Last July the main findings from my PhD study into the mechanism of spinal manipulation were published and, especially as an early career researcher, I’ve been delighted at the interest shown in the paper. Really this is testament to the benefits of open access publishing (although there are criticisms of this publishing model) where research papers are made freely accessible to anyone (with an internet connection) anywhere in the world as well as the channels for spreading the word provided by social media. Of course, as well as that, the topic of the mechanism of spinal manipulation continues to generate interest in the manual therapy professions as we continue to try (and try) to understand how it works.

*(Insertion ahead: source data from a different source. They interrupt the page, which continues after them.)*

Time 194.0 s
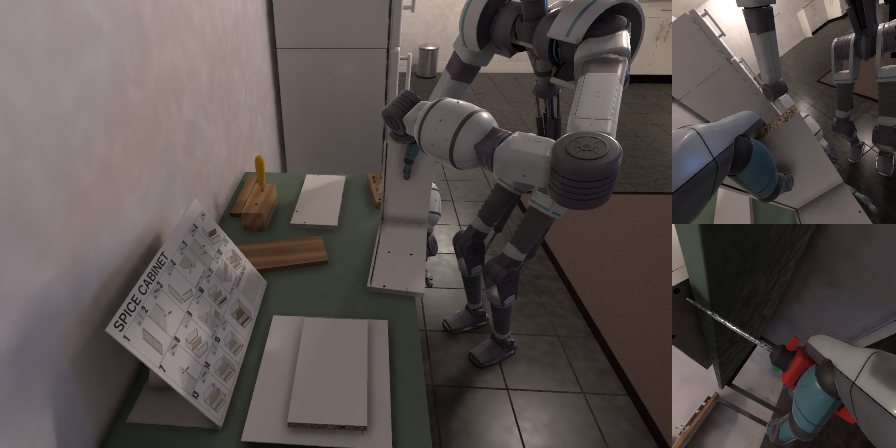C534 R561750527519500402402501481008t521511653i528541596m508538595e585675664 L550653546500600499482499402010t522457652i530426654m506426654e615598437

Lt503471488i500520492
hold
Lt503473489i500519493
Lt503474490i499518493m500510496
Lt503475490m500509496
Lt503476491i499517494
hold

I’d like to take this opportunity to shed some light on what the findings from the study might mean for practising clinicians by addressing questions/comments that have been directed to me that have appeared in social media. By necessity some of the questions/comments are paraphrased and I have tried hard not to misinterpret these. I’m only too happy to (try to) answer any further questions you might have as a result of reading these posts. Please post comments, especially if you disagree! (Although please be polite! It’s fine to attack methods and methodology, not people). The limitations of the study should always be kept in mind when interpreting the ‘clinical implications’ responses to each comment. I look forward to hearing from you! (and look out for Part 2 of this blog-post, coming soon).
Comment 1 – ‘The findings of the study make sense since SMT does not lead to plastic deformation of joint and disc and therefore cannot increase movement more than anatomical range of motion (not lead to hypermobility)’.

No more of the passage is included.